Sobre a matéria, esta Corte Superior de Justiça pacificou entendimento no sentido
de que fatores relacionados ao crime praticado são determinantes da pena aplicada, mas não
justificam diferenciado tratamento para a progressão de regime, de modo que a avaliação do

cumprimento do requisito subjetivo somente poderá fundar-se em fatos ocorridos no curso da própria

execução penal.

Nesse sentido, confiram-se, a título exemplificativo, os seguintes julgados: HC
308.399/SP, Rel. Ministro ERICSON MARANHO (DESEMBARGADOR CONVOCADO DO
TJ/SP), SEXTA TURMA, julgado em 02/06/2015, DJe 11/06/2015; HC 310.232/SP, Rel.
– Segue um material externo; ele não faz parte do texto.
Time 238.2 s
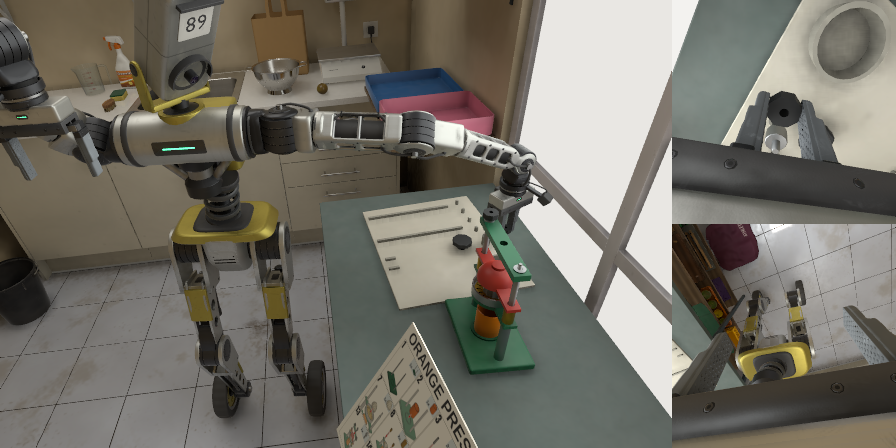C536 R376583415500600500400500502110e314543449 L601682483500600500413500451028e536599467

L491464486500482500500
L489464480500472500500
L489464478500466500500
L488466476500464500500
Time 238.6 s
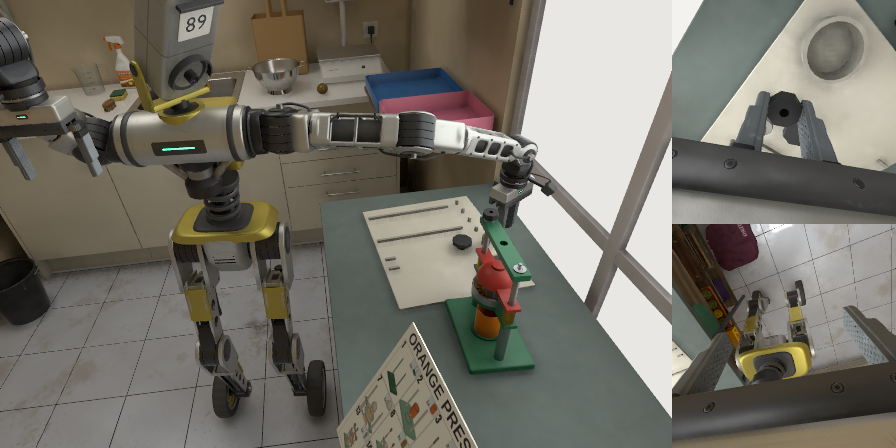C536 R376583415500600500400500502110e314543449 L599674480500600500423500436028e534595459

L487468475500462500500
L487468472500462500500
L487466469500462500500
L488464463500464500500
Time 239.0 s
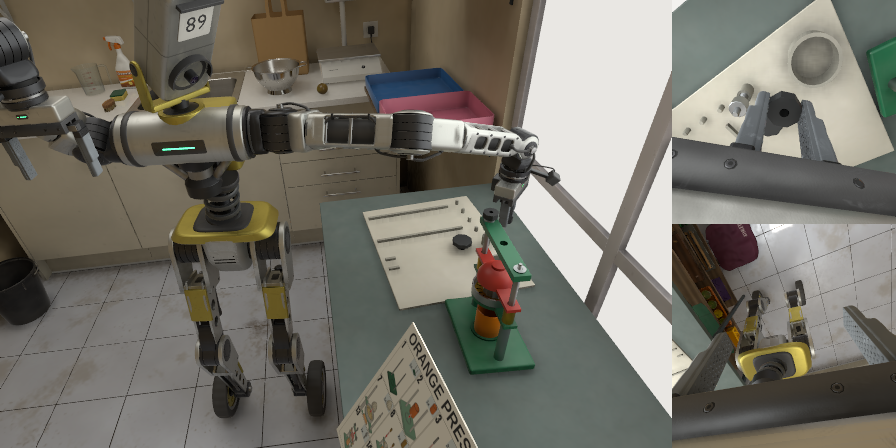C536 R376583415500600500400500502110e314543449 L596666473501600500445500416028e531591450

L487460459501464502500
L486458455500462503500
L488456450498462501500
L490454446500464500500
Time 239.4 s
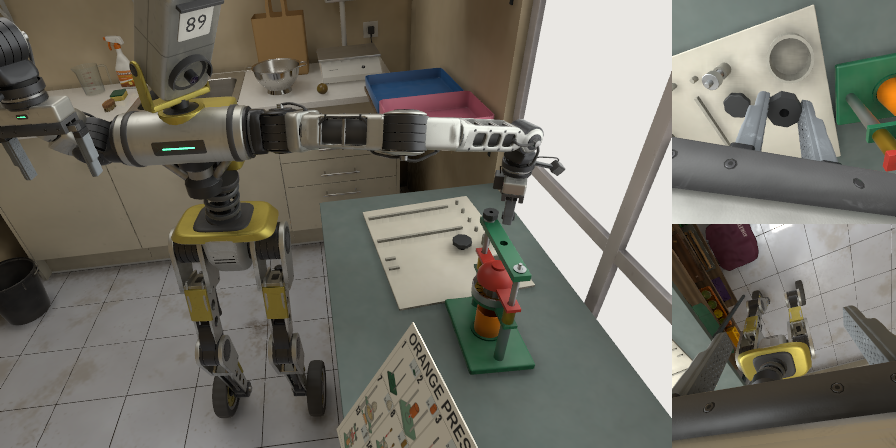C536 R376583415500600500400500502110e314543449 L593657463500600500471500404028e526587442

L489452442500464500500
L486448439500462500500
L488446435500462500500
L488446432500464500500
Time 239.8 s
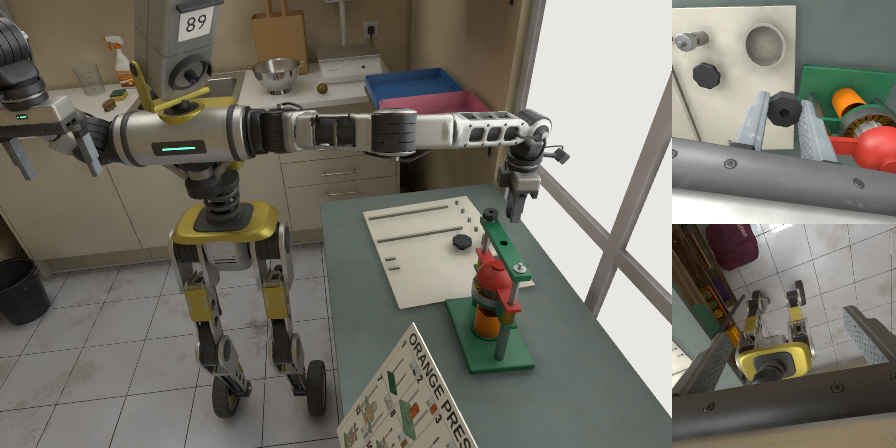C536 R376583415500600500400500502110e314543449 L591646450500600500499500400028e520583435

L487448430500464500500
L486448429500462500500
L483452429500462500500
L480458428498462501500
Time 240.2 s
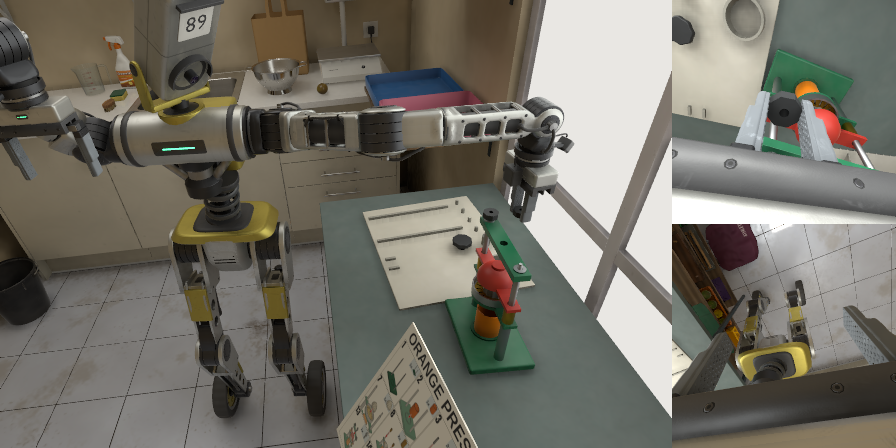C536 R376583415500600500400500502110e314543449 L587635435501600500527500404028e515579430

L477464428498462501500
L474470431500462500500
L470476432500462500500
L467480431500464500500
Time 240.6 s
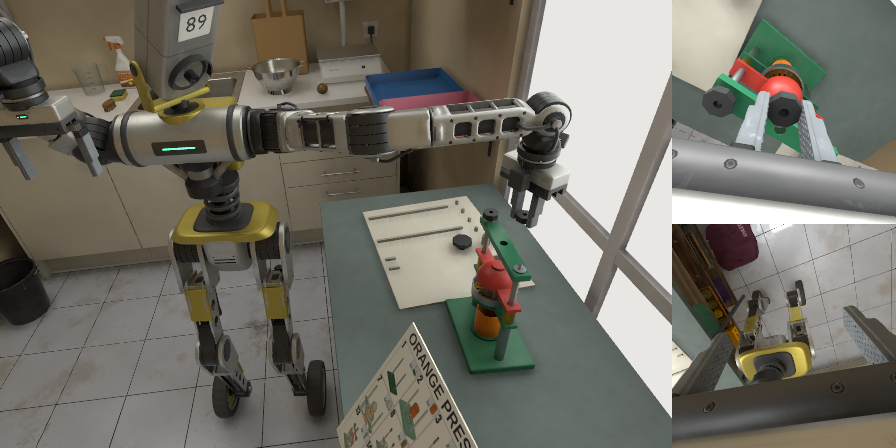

Ministro
FELIX FISCHER, QUINTA TURMA, julgado em 24/03/2015, DJe 10/04/2015; AgRg no HC
304.495/SP, Rel. Ministro ROGERIO SCHIETTI CRUZ, SEXTA TURMA, julgado em

24/02/2015, DJe 02/03/2015; HC 293.882/SP, Rel. Ministro MARCO AURÉLIO BELLIZZE,

QUINTA TURMA, julgado em 07/08/2014, DJe 21/08/2014.

Diante do exposto, defiro a liminar postulada para suspender o acórdão exarado
pelo Tribunal
a quo e determinar, em consequência, que o Juízo das Execuções Criminais reaprecie
o pedido de progressão de regime formulado em favor do sentenciado, avaliando o cumprimento do

requisito subjetivo tão somente em fatos ocorridos no curso da própria execução penal.

Devidamente instruído o feito, dispenso as informações de praxe.

Dê-se vista dos autos ao Ministério Público Federal.

Publique-se. Intimem-se.
Brasília (DF), 26 de setembro de 2018.